Les opulentes héroïnes de Russ Meyer font office de mauvais garçons dans ce pastiche de série B, déclinaison au féminin du film de gangsters. Comme leurs modèles masculins, elles se battent, jurent, se prêtent à des cascades automobiles, tuent et s'entretuent pour de l'argent.
Dans un décor minimaliste -un désert, une maison plantée dans le désert- et révélateur d'une production fauchée, Meyer met en scène un gang de trois plantureuses créatures, amazones modernes, qui investissent la propriété d'un vieil infirme irascible pour lui piquer son magot.
En vérité, même si la posture est parodique (mais pas comique, précisons-le), le film est grotesque -comme était ridicule le carré blanc qui prévenait le fantasme mammaire du cinéaste lors d'une diffusion télé.
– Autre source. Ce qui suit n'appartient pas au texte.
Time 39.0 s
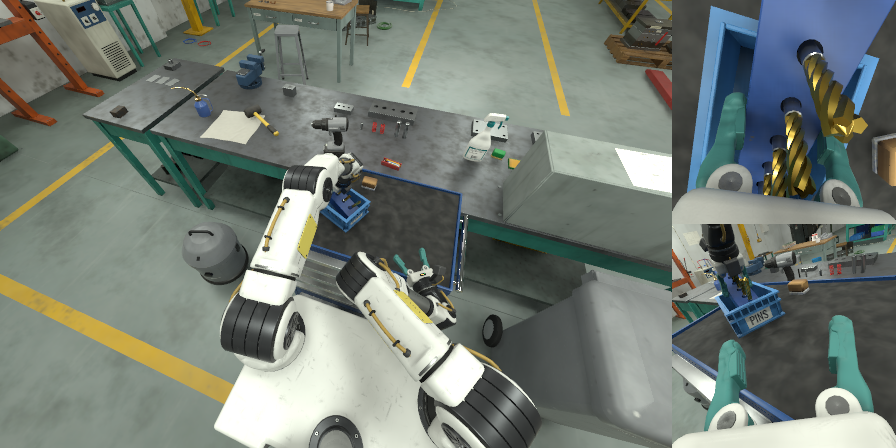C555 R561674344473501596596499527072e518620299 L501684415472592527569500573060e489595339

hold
Car, son érotisme est aussi prude que suggestif et on compte seulement quelques inoffensifs sous-entendus sexuels. Son caractère insolite, personnages obligent, n'empêche pas l'intrigue de se perdre dans un bavardage stérile et ses héroïnes, par moments, dans d'hystériques querelles.
Et on s'ennuie, en dépit que le film requiert d'être pris au second degré, un film que l'auteur met en scène et dirige tout à fait sérieusement (on ne retrouvera pas ici la désinvolture du nanar) comme si, au-delà du casting inattendu, le cinéaste avait à cœur de réaliser un vrai film de genre.